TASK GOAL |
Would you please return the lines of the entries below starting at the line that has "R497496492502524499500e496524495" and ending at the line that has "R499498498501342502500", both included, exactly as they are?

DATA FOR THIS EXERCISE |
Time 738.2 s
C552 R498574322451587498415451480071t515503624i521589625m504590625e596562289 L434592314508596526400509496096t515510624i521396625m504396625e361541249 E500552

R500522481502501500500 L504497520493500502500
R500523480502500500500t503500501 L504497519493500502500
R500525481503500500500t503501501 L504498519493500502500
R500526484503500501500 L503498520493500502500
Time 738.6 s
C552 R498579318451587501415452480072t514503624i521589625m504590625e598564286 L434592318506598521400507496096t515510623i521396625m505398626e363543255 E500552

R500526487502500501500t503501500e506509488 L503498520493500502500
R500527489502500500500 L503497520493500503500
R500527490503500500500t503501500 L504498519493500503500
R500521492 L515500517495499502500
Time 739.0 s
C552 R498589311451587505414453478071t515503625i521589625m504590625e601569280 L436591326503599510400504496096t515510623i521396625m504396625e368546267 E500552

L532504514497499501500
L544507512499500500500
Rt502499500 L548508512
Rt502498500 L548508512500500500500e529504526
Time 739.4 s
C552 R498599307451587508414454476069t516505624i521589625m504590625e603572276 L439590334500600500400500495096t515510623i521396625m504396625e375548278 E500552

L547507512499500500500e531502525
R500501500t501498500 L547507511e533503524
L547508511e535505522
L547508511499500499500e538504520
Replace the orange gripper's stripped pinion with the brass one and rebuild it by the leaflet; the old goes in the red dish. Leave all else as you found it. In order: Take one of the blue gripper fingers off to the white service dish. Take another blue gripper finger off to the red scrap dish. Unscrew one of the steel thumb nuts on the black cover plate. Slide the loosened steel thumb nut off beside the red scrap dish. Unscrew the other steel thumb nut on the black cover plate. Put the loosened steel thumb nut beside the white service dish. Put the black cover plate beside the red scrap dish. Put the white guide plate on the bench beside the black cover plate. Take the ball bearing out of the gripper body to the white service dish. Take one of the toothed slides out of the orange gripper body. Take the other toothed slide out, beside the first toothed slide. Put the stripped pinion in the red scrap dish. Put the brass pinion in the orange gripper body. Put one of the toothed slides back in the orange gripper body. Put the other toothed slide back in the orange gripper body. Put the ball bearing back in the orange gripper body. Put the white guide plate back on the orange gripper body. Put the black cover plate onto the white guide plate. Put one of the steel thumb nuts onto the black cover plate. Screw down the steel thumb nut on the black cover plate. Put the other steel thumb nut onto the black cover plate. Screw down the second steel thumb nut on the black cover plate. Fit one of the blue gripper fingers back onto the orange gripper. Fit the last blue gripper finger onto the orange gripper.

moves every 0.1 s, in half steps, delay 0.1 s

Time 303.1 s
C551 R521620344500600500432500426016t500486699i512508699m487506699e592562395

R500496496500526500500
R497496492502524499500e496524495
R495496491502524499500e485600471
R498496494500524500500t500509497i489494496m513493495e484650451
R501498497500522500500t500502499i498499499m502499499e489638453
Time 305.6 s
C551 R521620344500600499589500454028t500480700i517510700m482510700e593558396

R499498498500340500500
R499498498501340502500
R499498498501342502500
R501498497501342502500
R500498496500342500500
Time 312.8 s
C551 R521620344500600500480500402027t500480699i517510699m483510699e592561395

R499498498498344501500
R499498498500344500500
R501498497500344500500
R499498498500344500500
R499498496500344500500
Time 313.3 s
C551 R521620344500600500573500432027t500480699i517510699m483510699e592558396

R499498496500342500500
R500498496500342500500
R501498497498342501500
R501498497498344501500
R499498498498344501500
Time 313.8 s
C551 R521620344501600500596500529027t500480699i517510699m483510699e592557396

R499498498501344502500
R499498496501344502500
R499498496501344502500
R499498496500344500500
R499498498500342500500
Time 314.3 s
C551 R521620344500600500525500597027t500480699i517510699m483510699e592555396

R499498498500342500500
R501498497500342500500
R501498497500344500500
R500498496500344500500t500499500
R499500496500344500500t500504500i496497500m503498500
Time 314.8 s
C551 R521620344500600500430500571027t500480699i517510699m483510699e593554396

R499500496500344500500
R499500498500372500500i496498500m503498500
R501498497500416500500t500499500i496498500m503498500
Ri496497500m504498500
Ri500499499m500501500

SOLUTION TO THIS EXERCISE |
R497496492502524499500e496524495
R495496491502524499500e485600471
R498496494500524500500t500509497i489494496m513493495e484650451
R501498497500522500500t500502499i498499499m502499499e489638453
Time 305.6 s
C551 R521620344500600499589500454028t500480700i517510700m482510700e593558396

R499498498500340500500
R499498498501340502500
R499498498501342502500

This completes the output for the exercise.